Quel filosofo di Treviri ci dice ancora qualcosa: la nuova versione del capolavoro marxiano, un classico da affrontare

«Oltre alle miserie moderne ci opprime tutta una serie di miserie ereditarie che sorgono dalla sopravvivenza allo stato vegetativo di modi di produzione antiquati col loro seguito di rapporti sociali e politici anacronistici. Le nostre sofferenze vengono non solo dai vivi, ma anche dai morti». Un bellissimo giro di frase, non sembra di un economista. Con finezza Paolo Bricco – sul Sole 24 Ore – ha sottolineato di Karl Marx la forza letteraria oltre che, ovviamente, la clamorosa importanza nella storia del pensiero moderno.

Sì, la prosa di Marx è spesso immaginifica, dura, veemente (anche nei pamphlet più politici, a partire dal Manifesto), come si può vedere nella sua opera più ampia e famosa, “Il Capitale, che Einaudi ha ripubblicato nella prestigiosa collana dei Millenni (già Cesare Pavese lo fece realizzare a Giulio Einaudi), (pagg. 1288, per la cura di Roberto Fineschi, traduzione dello stesso Fineschi, Stefano Breda, Gabriele Schimmenti, Giovanni Sgrò, 95 euro). Eppure Marx, il pensiero analitico di Marx, non è certo in cima ai pensieri degli intellettuali di oggi, spesso inconsapevoli debitori del filosofo di Treviri. Ma, ferma restando l’inevitabile distanza derivante dal tempo trascorso, con lui probabilmente bisogna ancora fare i conti: almeno per qualche aspetto.
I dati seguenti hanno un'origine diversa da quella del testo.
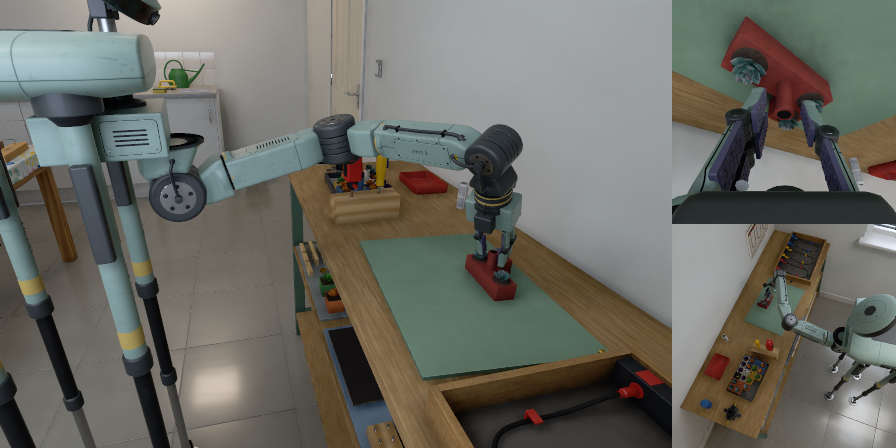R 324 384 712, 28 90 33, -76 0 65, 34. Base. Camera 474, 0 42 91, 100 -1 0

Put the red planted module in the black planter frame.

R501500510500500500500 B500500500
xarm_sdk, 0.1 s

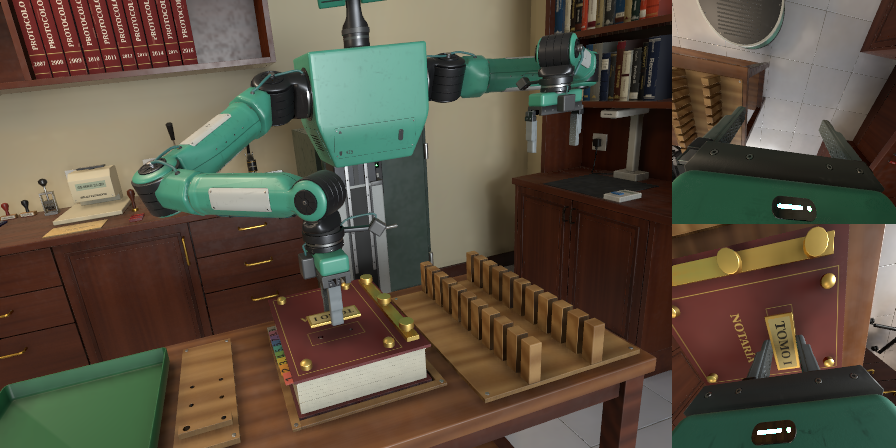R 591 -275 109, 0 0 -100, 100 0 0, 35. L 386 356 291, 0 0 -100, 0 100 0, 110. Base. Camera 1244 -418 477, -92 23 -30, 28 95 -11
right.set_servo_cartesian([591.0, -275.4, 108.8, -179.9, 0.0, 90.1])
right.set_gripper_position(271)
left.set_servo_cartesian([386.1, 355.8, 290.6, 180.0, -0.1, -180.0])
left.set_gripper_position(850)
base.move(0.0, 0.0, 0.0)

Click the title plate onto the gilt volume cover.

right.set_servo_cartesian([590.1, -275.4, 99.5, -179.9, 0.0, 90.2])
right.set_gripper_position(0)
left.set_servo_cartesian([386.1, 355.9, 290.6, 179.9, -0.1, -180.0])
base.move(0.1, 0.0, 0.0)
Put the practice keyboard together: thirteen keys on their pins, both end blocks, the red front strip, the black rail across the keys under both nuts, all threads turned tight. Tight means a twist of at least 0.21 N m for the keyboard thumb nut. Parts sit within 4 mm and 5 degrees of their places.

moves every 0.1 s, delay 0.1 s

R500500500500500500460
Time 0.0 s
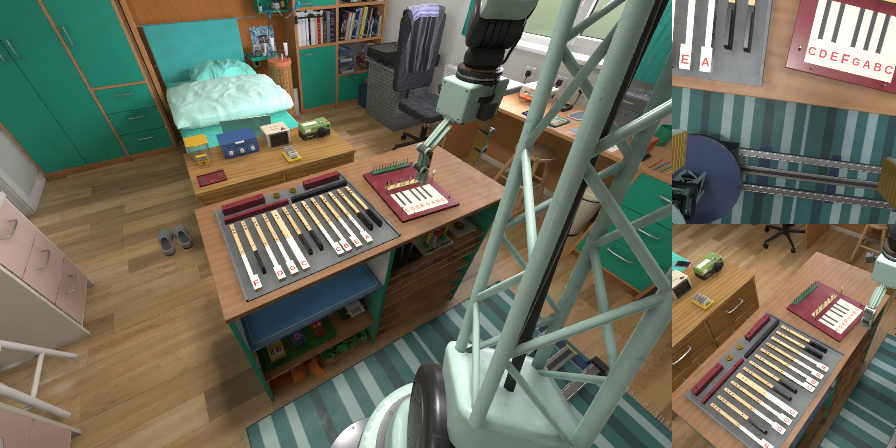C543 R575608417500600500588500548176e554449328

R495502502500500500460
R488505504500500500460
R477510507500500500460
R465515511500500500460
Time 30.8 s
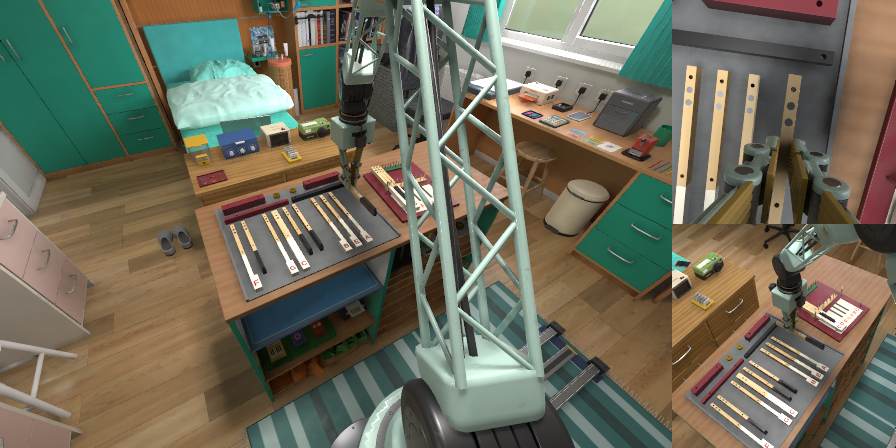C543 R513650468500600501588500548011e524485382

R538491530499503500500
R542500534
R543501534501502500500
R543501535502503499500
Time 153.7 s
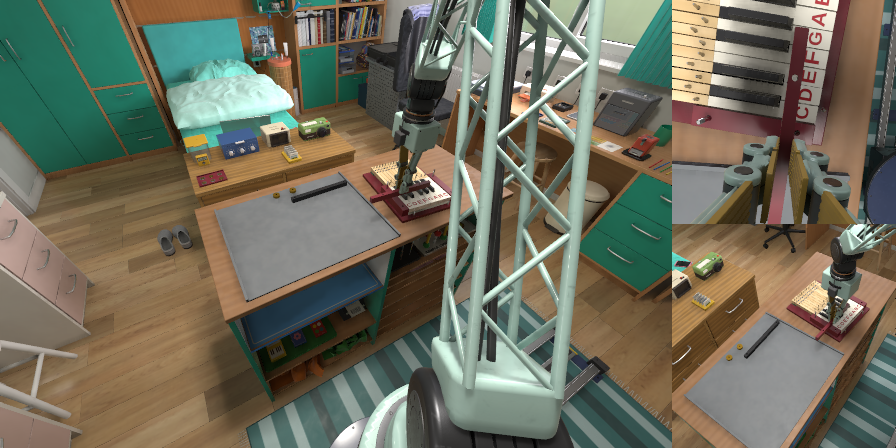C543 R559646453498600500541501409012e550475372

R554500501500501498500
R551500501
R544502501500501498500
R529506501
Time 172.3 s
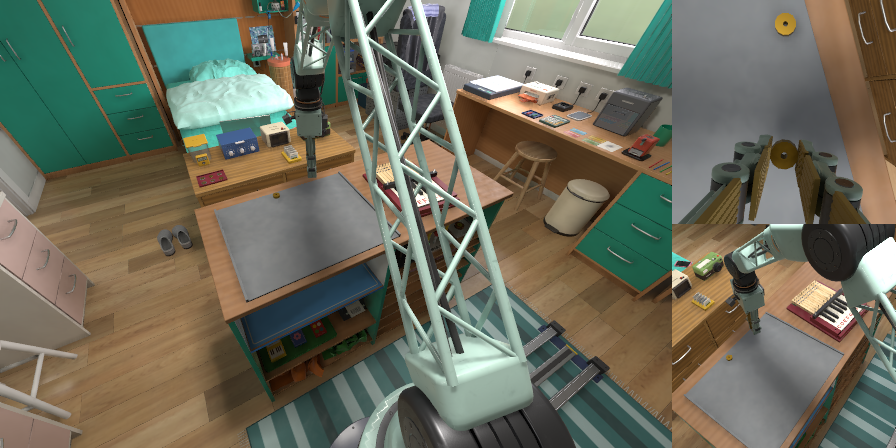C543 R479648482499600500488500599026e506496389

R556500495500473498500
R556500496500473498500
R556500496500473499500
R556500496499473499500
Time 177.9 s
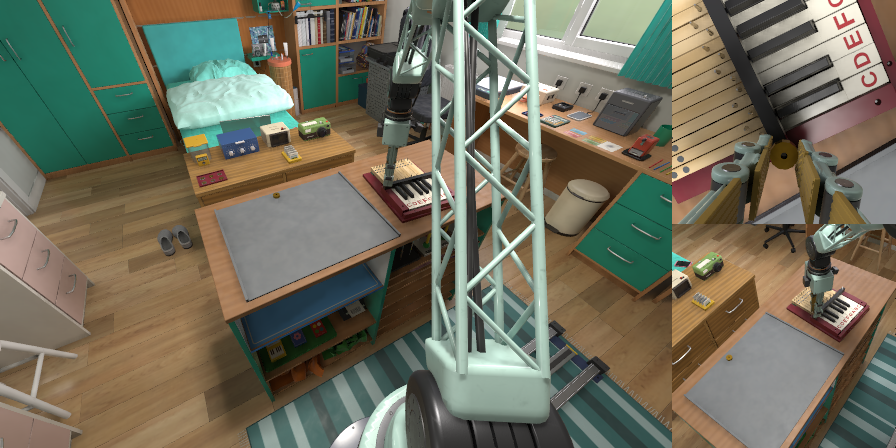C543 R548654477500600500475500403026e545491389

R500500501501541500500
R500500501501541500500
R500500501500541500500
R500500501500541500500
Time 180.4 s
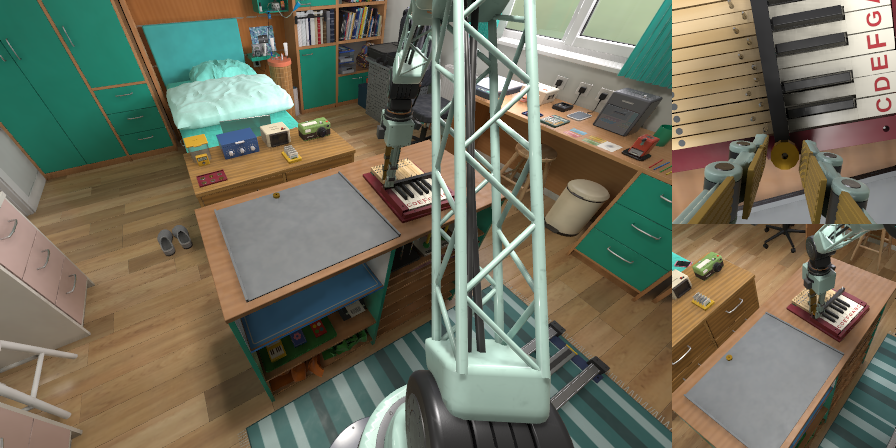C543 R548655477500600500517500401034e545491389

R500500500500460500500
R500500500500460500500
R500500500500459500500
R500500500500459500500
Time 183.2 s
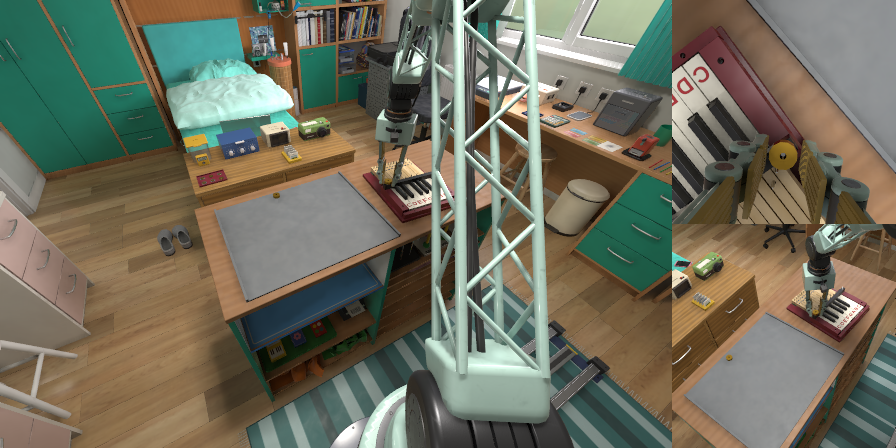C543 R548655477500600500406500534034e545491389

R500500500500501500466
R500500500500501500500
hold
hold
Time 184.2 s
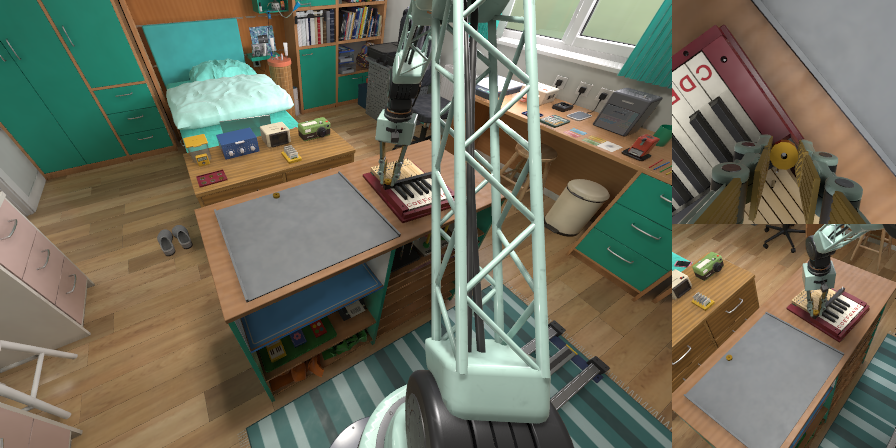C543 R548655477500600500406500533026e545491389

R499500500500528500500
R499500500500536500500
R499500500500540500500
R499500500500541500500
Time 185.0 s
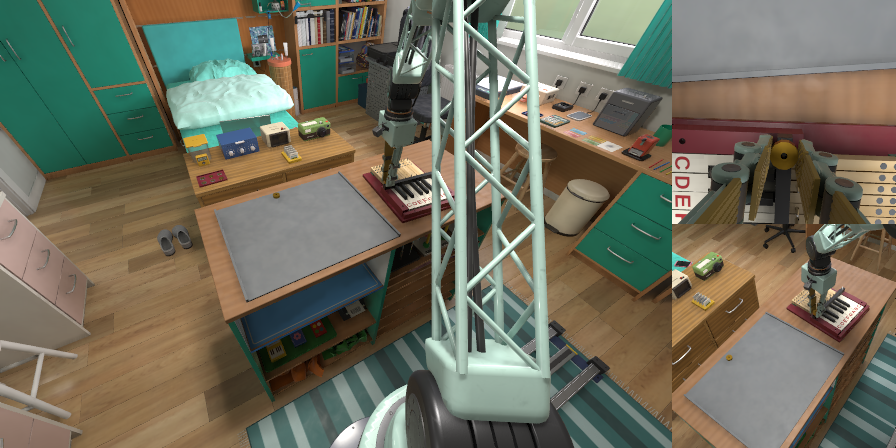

Simone Paliaga ha osservato su Avvenire: «Nel capitolo tredicesimo del primo libro del “Capitale”, intitolato “Macchinario e grande industria”, Marx prende in esame, in maniera puntuale, il nuovo sistema di fabbrica disegnato dalle macchine. Ponendo sotto indagine gli esiti della loro introduzione nel sistema produttivo e soprattutto la realizzazione di un sistema di macchine, Marx rileva alcune dinamiche sociali ed economiche legate all’innovazione tecnologica, che oggi come allora innerva e condiziona la società». Lui scriveva 150 anni fa ma certe dinamiche sembrano essere in qualche modo sopravvissute relativamente all’attuale complicatissimo modo di produzione.

Da parte sua, un non marxista come Maurizio Ferrera ha sottolineato sul Corriere della Sera che la recente ritrovata attualità di Marx «ha coinciso con una intensa crescita delle disuguaglianze sociali e della precarietà sociale». È un altro mondo rispetto al suo, va da sé; tuttavia – scrive Fineschi nella introduzione – «la teoria marxiana del capitale è una delle poche a proporre spiegazioni organiche a molti dei fenomeni storico-economico-sociali in atto: globalizzazione, crisi cicliche e di lungo periodo, conflitto sociale, incremento della produttività, i novazione tecnologica e automazione, disoccupazione di massa».

Si può discutere, certamente. Soprattutto distinguendo Marx dal marxismo, qualcosa resta, in ogni caso: a Einaudi non saranno mica matti se hanno ripubblicato questa nuova versione del capolavoro marxiano! Concluderemmo perciò citando ancora citando Bricco: «Il racconto di Marx funziona bene. Il Capitale rimane un classico da affrontare».